Kendati rapornya ternoda warna merah, mesti diakui era Kang Emil berhasil memberi banyak sumbangsih positif pada industri kreatif Bandung. Selain mendulang pengakuan UNESCO, Pemkot telah memetakan lebih dari 4.000 komunitas ekonomi kreatif dalam 13 kategori. Beberapa kebijakannya, seperti penghapusan izin usaha untuk UKM dengan kapital di bawah Rp500 juta, revolusioner.
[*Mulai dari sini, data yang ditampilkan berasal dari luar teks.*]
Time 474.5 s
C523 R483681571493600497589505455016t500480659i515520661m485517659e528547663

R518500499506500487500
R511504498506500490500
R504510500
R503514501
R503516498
Tahun depan, beban pengembangan industri kreatif sepertinya akan berpindah sepenuhnya ke pundak swasta. Bukan karena tuntutan idealisme, melainkan keterpaksaan. Kang Emil akan mengakhiri masa jabatannya pada 2018, sementara tak seorang pun calon penggantinya mengusung program ekonomi kreatif. Menyadari hal itu, BCCF pun mulai memasang kuda-kuda. “Kita mesti siap jadi counterpart pemerintah,” ujar Dwinita, “untuk memastikan Bandung maju, bukan mundur ke masa Orde Baru.”
PANDUAN
Rute
Jika tak ada aral melintang, Bandara Internasional Jawa Barat (bijb.co.id) di Majalengka akan mulai beroperasi di pertengahan 2018 untuk menggantikan Bandara Husein Sastranegara (huseinsastranegara-airport.co.id). Khusus jalur darat, Bandung bisa dijangkau dengan berkendara via Tol Cipularang, atau dengan menaiki kereta Argo Parahyangan (kai.id; tiket mulai dari Rp80.000).
Penginapan
Bagi pencinta desain dan sejarah, Bandung punya banyak hotel yang patut dicoba. Di jantung kota ada Hotel Bidakara Grand Savoy Homann (savoyhomann-hotel.com; mulai dari Rp780.000), penginapan bersejarah yang pernah menampung para delegasi Konferensi Asia Afrika. Fasad tuanya dipelihara, tapi kamarkamarnya tampil segar usai dipermak. Jika menyukai desain yang melebur harmonis dengan alam rindang Tanah Pasundan, salah satu opsi ideal adalah Padma Bandung (padmahotelbandung.com; mulai dari Rp1.550.000). Khusus penggemar desain kontemporer, Maja Group menaungi beberapa properti, di antaranya Stevie G (stevieghotelbandung.com; mulai dari Rp550. 000), serta Blackbird (majagroup.co.id; mulai dari Rp650.000).
Tur Seni
Di kawasan Bukit Pakar, Selasar Sunaryo Art Space (selasarsunaryo.com) menaungi antara lain perpustakaan, kafe, toko suvenir, serta amfiteater. Tahun ini, merayakan usia dua dekade, ruang seni ini akan menanggap banyak acara menarik. Kunjungi pula tetangganya, Wot Batu (wotbatu.id), untuk melihat karya-karya berbahan batu buatan maestro Sunaryo. Masih di area yang sama, ada Serambi Pirous (0852-2160-7732) milik seniman senior A.D Pirous; serta Orbital Dago (orbitaldago.com) yang dibuka pada 2017 oleh kurator Rifky Effendy. Ruang seni fotogenik NuArt Sculpture Park (nuartsculpturepark.com) menyuguhkan patungpatung yang bertaburan di lahan seluas tiga hektare, ditambah area khusus pementasan tari dan musik. Tak jauh darinya, Museum Barli (022/ 2011-898) mendokumentasikan karya-karya Barli Sasmitawinata dan menyediakan kelas menggambar khusus anak. Lawangwangi Creative Space (lawangwangi.com), galeri milik duet matematikawan Benny van Groesen dan Andonowati, memajang banyak karya seniman muda Bandung, termasuk para kontestan Bandung Contemporary Art Awards (BaCAA). Bandung juga menampung galeri kampus tertua di Indonesia, Galeri Soemardja (@galeri_soemardja). Namanya diambil dari dosen seni legendaris Sjafe’i Soemardja.
Dipublikasikan perdana di majalah DestinAsian Indonesia edisi April/Juni 2018 (“Bandung Bangun”).